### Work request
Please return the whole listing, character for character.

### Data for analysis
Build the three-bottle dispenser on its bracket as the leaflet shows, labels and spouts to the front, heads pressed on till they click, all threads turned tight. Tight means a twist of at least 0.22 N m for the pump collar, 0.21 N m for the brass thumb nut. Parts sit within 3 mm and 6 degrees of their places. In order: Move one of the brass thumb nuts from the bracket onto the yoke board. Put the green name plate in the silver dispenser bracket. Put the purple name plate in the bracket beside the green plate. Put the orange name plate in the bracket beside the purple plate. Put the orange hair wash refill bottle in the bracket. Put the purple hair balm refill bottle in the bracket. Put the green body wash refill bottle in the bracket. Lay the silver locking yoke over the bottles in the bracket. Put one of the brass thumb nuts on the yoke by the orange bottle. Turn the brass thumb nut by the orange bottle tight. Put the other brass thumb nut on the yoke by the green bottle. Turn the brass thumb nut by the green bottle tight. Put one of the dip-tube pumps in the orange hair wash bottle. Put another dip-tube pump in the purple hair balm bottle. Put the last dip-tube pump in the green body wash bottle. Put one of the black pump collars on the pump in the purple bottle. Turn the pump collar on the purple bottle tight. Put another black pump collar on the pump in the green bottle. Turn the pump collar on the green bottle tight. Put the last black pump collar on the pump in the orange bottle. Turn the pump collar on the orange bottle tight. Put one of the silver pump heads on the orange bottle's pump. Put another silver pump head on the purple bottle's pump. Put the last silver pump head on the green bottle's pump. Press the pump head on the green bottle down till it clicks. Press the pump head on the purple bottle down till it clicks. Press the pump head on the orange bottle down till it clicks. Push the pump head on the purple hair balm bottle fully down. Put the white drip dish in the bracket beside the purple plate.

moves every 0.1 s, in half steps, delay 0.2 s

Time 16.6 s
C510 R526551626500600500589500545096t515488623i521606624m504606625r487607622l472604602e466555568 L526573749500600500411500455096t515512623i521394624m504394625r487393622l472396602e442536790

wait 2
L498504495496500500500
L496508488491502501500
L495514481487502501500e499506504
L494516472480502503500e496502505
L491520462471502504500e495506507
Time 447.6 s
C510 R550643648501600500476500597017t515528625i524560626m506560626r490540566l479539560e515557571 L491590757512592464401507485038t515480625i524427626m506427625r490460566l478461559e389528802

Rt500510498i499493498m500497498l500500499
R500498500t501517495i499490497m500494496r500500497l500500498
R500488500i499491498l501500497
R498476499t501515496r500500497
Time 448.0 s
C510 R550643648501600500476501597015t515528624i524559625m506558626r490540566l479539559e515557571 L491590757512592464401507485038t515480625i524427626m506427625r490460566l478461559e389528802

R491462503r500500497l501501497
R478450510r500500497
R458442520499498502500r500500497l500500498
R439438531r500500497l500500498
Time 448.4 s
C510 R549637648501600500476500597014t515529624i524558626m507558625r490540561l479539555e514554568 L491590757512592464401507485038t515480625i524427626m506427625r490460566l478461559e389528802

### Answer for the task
Build the three-bottle dispenser on its bracket as the leaflet shows, labels and spouts to the front, heads pressed on till they click, all threads turned tight. Tight means a twist of at least 0.22 N m for the pump collar, 0.21 N m for the brass thumb nut. Parts sit within 3 mm and 6 degrees of their places. In order: Move one of the brass thumb nuts from the bracket onto the yoke board. Put the green name plate in the silver dispenser bracket. Put the purple name plate in the bracket beside the green plate. Put the orange name plate in the bracket beside the purple plate. Put the orange hair wash refill bottle in the bracket. Put the purple hair balm refill bottle in the bracket. Put the green body wash refill bottle in the bracket. Lay the silver locking yoke over the bottles in the bracket. Put one of the brass thumb nuts on the yoke by the orange bottle. Turn the brass thumb nut by the orange bottle tight. Put the other brass thumb nut on the yoke by the green bottle. Turn the brass thumb nut by the green bottle tight. Put one of the dip-tube pumps in the orange hair wash bottle. Put another dip-tube pump in the purple hair balm bottle. Put the last dip-tube pump in the green body wash bottle. Put one of the black pump collars on the pump in the purple bottle. Turn the pump collar on the purple bottle tight. Put another black pump collar on the pump in the green bottle. Turn the pump collar on the green bottle tight. Put the last black pump collar on the pump in the orange bottle. Turn the pump collar on the orange bottle tight. Put one of the silver pump heads on the orange bottle's pump. Put another silver pump head on the purple bottle's pump. Put the last silver pump head on the green bottle's pump. Press the pump head on the green bottle down till it clicks. Press the pump head on the purple bottle down till it clicks. Press the pump head on the orange bottle down till it clicks. Push the pump head on the purple hair balm bottle fully down. Put the white drip dish in the bracket beside the purple plate.

moves every 0.1 s, in half steps, delay 0.2 s

Time 16.6 s
C510 R526551626500600500589500545096t515488623i521606624m504606625r487607622l472604602e466555568 L526573749500600500411500455096t515512623i521394624m504394625r487393622l472396602e442536790

wait 2
L498504495496500500500
L496508488491502501500
L495514481487502501500e499506504
L494516472480502503500e496502505
L491520462471502504500e495506507
Time 447.6 s
C510 R550643648501600500476500597017t515528625i524560626m506560626r490540566l479539560e515557571 L491590757512592464401507485038t515480625i524427626m506427625r490460566l478461559e389528802

Rt500510498i499493498m500497498l500500499
R500498500t501517495i499490497m500494496r500500497l500500498
R500488500i499491498l501500497
R498476499t501515496r500500497
Time 448.0 s
C510 R550643648501600500476501597015t515528624i524559625m506558626r490540566l479539559e515557571 L491590757512592464401507485038t515480625i524427626m506427625r490460566l478461559e389528802

R491462503r500500497l501501497
R478450510r500500497
R458442520499498502500r500500497l500500498
R439438531r500500497l500500498
Time 448.4 s
C510 R549637648501600500476500597014t515529624i524558626m507558625r490540561l479539555e514554568 L491590757512592464401507485038t515480625i524427626m506427625r490460566l478461559e389528802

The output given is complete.